The Congress party, its leaders and supporters have, over the years, opposed, stalled, or denounced some of India’s most consequential development projects. Here is the documented record – in their own words.
Ravish Kumar & Ganga Expressway (May 2026)
A video of Ravish Kumar reacting to the newly inaugurated Ganga Expressway has gone viral on social media, prompting widespread debate. In the clip, he is seen questioning the value of reduced travel time and expressing skepticism about the emphasis on infrastructure-led development in Uttar Pradesh.
In the video, he remarks, “Tell me, what will you do by reaching Prayagraj 5 hours earlier? The real enjoyment is in the road trip itself, not in reaching the destination. So why is the government building expressways and shortening people’s road trips?” suggesting that the experience of travel is more meaningful than reaching the destination faster.

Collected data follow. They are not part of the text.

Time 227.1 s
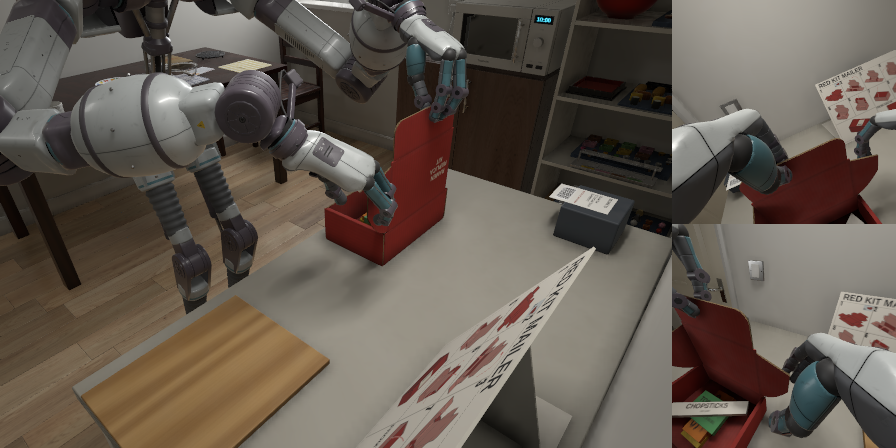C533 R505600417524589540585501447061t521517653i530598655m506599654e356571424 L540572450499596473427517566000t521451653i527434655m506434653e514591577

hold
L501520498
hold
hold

🤡 रवीश कुमार अब पूरी तरह से पागल हो चुका है!
“गंगा एक्सप्रेसवे से 11 घंटे का सफर 6 घंटे में!”
रवीश: “अरे 5 घंटे पहले पहुँचकर क्या करोगे??” 😂
भाई, पूरा देश विकास से जश्न मना रहा है, तू रो रहा है कि लोग जल्दी पहुँच रहे हैं?

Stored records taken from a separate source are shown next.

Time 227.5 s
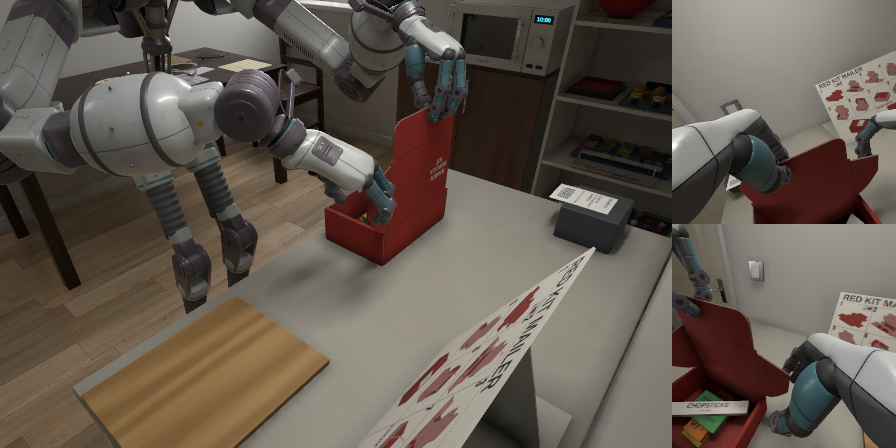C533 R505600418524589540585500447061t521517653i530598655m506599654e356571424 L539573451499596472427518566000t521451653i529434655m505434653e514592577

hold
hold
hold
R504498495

“An Undeveloped Border is Safer” – AK Antony, Parliament (September 2013)
No statement in independent India’s political history is more damning than this one, made voluntarily by UPA Defence Minister A.K. Antony on the floor of Parliament: “Independent India had a policy for many years that the best defence is not to develop the border. Undeveloped border is more safe than developed border. So many years, there was no construction of roads, airfields, nothing in the border areas. By that time, China continued to develop their infrastructure. Compared to us, infrastructure-wise, capability-wise in the border areas, they are ahead. I admit that. It is a part of history.”

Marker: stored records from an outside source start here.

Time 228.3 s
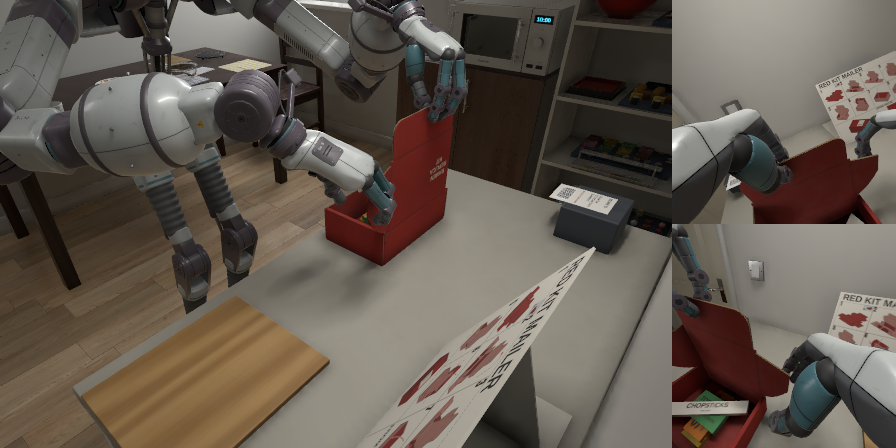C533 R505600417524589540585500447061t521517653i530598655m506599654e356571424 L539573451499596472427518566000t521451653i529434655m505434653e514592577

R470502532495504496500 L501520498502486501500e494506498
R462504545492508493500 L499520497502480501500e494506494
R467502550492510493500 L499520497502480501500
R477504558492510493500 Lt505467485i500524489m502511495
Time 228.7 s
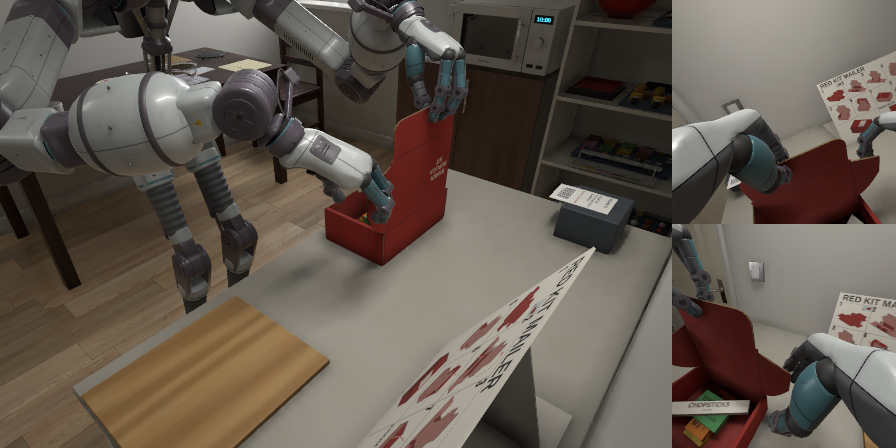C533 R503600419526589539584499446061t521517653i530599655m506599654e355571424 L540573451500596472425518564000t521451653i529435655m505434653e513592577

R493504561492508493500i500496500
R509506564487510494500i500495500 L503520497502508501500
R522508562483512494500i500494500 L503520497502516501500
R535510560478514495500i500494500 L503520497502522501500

Read that again. A sitting defence minister of the world’s largest democracy stood in Parliament and confessed that India’s official policy was to deliberately leave its borders undeveloped while China built roads, airstrips, and supply chains right up to the LAC. The result? Doklam. Galwan. Depsang. Decades of Chinese encroachment enabled, in part, by a Congress doctrine that mistook vulnerability for strategy.
“A Planned Misadventure” – Sonia Gandhi on the Great Nicobar Project (September 2025)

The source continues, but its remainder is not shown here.